Но, новая или старая, передовая или реакционная, сильная или слабая, власть не может быть вручена каким-то надчеловеческим существам — ни древним оракулам, ни современным компьютерам. Как и все прочие функции Мы, она имеет единственно возможного исполнителя — человека или группу людей — и, следовательно, может быть описана через социальное я-могу власть имущих так же, как другие функции были описаны через социальное я-могу трудящихся и распорядителей.

От раба до самостоятельного хозяина — вот диапазон изменения социального я-могу трудового человека.

Я-могу завмага, торгующего по государственным ценам, и я-могу владельца торговой конторы, подчиняющегося только законам рынка, — вот примеры двух крайних вариантов устройства распорядительной функции.

Я-могу выборного члена народного собрания, парламента, конгресса, стортинга, кнессета, с одной стороны, и я-могу абсолютного монарха, обладающего всей полнотой законодательной и исполнительной власти — с другой, — между этими полюсами лежат все возможные градации социального я-могу власть имущих.

«Верховная власть в государстве необходимо принадлежит одному человеку, или меньшинству, или большинству» (4, с. 11.1). Единовластие, олигархия, демократия — такие названия укрепились в истории за тремя этими возможными вариантами, которые нам и следует рассмотреть.

Однако сразу встает вопрос: что может послужить критерием для оценки той или иной формы власти?

Трудовую функцию мы оценивали через производительность труда.

Распорядительную — через экономическую и военную мощь Мы.

Но власть — чем ее мерить? Устойчивостью? Долговечностью? Благом подданных? Великолепием? Уровнем культуры?

Две главнейшие задачи, стоящие перед любым правительством, — поддержание внутреннего мира и внешней безопасности — уже они требуют прямо противоположных направлений в законодательной деятельности. Внутренний порядок и спокойствие достигаются путем сужения социальных я-могу подданных, ужесточения границ-запретов; внешняя же безопасность может быть обеспечена лишь такими подданными, которые готовы самозабвенно трудиться и смело сражаться, — людьми с обширным социальным я-могу. Не легче согласовать между собой требования гибкости и устойчивости. Ибо гибкость подразумевает умелое манипулирование посредством законодательных рычагов размерами всех социальных я-могу в соответствии с внешнеполитическими или внутри-экономическими изменениями; но постоянное манипулирование границами-запретами порождает в человеке представление об их непрочности, побуждает его к борьбе за расширение своего я-могу — вся устойчивость начинает трещать по швам. Наконец, постоянные переходы от войны к миру и обратно требуют, чтобы власть была то мобильной и всемогущей (для войны), то стабильной и ограниченной (для мира).

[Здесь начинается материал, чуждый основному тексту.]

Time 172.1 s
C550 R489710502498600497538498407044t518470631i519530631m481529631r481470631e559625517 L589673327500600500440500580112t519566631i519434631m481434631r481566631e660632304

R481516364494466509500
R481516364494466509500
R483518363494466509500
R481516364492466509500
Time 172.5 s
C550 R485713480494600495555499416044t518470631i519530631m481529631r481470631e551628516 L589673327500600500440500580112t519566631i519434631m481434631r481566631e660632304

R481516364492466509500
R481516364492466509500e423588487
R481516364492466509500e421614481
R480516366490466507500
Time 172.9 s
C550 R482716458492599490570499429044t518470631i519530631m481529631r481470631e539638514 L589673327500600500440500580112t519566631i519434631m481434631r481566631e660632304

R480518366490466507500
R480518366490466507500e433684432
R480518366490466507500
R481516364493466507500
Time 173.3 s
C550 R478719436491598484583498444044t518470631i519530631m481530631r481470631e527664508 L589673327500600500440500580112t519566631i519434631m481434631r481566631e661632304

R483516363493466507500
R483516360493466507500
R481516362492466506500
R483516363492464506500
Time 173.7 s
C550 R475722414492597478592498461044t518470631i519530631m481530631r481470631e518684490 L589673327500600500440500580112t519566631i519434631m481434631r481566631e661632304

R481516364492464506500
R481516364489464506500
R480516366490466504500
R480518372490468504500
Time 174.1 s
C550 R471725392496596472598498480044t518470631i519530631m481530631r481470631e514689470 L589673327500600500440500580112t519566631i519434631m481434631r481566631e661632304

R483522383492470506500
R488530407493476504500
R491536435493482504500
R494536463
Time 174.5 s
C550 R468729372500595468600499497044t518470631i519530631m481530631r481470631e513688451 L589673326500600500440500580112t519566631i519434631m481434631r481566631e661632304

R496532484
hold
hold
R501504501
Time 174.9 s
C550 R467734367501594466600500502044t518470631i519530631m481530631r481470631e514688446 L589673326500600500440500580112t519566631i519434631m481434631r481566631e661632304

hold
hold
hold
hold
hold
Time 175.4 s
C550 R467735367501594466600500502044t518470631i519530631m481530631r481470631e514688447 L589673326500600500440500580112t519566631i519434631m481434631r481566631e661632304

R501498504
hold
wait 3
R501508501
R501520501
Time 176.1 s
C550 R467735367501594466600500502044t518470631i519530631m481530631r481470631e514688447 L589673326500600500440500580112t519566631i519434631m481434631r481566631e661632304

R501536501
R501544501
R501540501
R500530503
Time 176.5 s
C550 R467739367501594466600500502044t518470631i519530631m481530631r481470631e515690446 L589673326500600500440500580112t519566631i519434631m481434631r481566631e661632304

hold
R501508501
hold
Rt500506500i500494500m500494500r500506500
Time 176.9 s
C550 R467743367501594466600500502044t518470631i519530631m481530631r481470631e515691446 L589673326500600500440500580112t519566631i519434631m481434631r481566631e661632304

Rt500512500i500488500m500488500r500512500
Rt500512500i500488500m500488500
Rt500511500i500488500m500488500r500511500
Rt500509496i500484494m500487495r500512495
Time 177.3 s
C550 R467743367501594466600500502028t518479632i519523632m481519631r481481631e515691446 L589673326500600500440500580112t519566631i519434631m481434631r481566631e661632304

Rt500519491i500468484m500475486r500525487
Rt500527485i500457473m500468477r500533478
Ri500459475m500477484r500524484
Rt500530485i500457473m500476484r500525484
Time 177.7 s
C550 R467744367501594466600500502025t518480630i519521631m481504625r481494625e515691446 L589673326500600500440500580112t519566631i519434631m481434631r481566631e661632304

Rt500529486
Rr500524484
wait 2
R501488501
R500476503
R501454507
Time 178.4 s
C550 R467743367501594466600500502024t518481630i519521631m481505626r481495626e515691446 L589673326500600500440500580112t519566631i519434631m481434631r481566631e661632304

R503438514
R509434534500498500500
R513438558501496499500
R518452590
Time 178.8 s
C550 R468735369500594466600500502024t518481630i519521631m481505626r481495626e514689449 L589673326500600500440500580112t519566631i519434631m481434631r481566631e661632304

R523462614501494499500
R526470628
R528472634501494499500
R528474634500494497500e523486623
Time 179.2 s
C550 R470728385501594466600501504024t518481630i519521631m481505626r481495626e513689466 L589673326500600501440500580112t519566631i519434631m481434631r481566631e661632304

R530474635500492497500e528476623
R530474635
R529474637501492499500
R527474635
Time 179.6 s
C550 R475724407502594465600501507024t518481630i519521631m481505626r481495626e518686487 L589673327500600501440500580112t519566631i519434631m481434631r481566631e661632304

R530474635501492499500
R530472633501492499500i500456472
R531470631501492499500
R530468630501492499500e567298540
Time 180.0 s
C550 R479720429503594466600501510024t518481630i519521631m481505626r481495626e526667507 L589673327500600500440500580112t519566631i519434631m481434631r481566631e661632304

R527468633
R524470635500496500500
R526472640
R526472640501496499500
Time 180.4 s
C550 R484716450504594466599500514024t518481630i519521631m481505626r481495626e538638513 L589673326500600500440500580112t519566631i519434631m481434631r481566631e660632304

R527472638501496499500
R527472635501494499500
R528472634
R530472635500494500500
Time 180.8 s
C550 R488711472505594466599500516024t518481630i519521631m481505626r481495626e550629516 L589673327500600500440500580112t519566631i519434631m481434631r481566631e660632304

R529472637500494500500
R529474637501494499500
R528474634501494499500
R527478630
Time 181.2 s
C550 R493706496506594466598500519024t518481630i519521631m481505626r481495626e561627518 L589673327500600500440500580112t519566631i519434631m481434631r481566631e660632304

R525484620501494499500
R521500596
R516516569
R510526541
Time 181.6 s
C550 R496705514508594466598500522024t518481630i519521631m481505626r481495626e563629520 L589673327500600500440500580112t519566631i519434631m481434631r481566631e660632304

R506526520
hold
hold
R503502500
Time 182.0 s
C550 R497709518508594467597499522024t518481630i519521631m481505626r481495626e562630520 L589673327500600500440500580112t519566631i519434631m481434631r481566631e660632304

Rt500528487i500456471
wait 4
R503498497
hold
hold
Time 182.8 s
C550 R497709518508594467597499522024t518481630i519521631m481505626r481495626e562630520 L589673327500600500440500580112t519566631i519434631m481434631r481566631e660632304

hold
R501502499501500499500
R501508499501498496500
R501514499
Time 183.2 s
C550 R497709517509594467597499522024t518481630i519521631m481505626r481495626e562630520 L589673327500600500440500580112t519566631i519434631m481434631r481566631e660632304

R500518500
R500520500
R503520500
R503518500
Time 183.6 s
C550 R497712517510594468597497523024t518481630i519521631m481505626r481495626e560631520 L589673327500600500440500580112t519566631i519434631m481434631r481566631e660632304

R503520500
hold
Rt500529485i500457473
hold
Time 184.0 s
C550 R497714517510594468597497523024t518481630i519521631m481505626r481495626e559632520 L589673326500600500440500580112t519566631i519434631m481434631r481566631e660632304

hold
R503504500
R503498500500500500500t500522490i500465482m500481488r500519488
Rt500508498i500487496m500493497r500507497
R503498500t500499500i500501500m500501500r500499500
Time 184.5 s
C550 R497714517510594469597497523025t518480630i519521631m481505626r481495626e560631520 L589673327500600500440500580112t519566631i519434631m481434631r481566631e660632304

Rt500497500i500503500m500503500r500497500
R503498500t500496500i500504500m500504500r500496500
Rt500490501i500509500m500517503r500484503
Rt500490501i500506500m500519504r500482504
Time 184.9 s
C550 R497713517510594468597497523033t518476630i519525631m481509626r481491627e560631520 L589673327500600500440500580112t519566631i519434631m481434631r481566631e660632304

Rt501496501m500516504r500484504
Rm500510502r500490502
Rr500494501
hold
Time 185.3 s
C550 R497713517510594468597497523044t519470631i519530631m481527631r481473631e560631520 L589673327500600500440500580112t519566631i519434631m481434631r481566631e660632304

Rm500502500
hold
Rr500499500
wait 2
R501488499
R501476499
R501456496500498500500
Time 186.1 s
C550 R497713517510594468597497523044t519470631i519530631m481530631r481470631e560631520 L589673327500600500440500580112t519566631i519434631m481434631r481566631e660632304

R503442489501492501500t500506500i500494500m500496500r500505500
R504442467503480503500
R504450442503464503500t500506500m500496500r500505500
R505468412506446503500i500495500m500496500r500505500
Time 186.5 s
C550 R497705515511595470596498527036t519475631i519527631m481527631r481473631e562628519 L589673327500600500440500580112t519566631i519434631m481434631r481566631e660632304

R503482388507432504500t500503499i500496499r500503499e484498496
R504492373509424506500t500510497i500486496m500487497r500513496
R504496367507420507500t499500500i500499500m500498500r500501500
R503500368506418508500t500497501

Вопрос, столь трудный даже в теории, в реальной жизни стократно усложняется кипением властолюбивых устремлений и часто превращает проблему формирования власти в бурлящий котел страстей, борьбы, кровопролитий, насилий. Власть имущие сплошь и рядом манипулируют социальными я-могу подданных не ради пользы и процветания Мы, а ради расширения и упрочения собственных привилегий. В тех, кто пытается их свергнуть, идеальные и жертвенные мотивы так густо перемешаны с «похотью господствования», что провести грань между ними почти невозможно. Уровень цивилизации, политическая культура народа, географическое положение и численность — все это накладывает дополнительные условия на решение задачи об оптимальной форме правления: то, что может представляться вполне удовлетворительным для данного народа в данный момент историй, в другой момент или для другого народа окажется просто гибельным.

И все же, и все же, и все же!

Раз уж мы допускаем, что между расширением социальных я-могу подданных, чреватым смутами, и сужением их, чреватым экономической и военной беспомощностью, существует некая золотая середина; раз уж мы допускаем, что для каждого народа в тот или иной момент его истории должна существовать некая оптимальная форма социальной структуры; раз это так, мы можем считать наилучшей ту форму власти, которая с большей готовностью станет изменять законодательство в сторону приближения существующих я-могу к идеально-оптимальным даже в том случае, если это поведет к сужению социального я-могу власть имущих.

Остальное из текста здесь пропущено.